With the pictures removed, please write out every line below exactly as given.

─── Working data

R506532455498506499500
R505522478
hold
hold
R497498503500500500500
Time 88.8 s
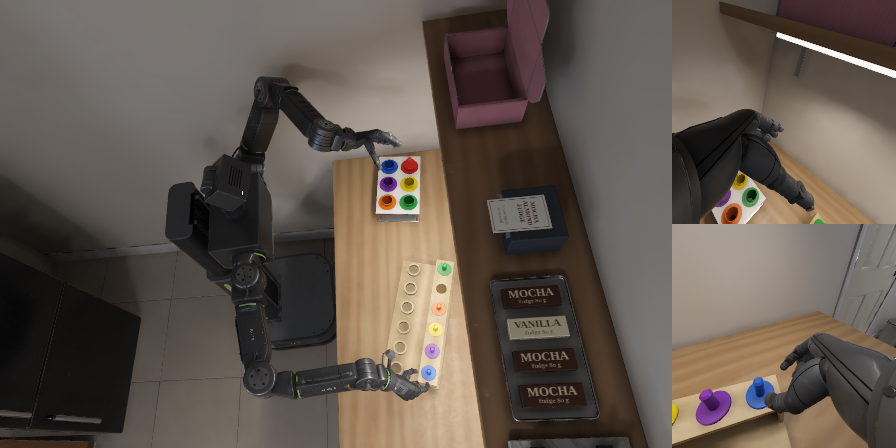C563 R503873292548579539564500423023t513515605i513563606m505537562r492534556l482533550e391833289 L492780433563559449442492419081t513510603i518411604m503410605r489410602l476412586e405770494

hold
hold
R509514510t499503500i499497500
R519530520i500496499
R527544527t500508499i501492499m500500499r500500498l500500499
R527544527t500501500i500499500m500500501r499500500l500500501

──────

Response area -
R506532455498506499500
R505522478
hold
hold
R497498503500500500500
Time 88.8 s
C563 R503873292548579539564500423023t513515605i513563606m505537562r492534556l482533550e391833289 L492780433563559449442492419081t513510603i518411604m503410605r489410602l476412586e405770494

hold
hold
R509514510t499503500i499497500
R519530520i500496499
R527544527t500508499i501492499m500500499r500500498l500500499
R527544527t500501500i500499500m500500501r499500500l500500501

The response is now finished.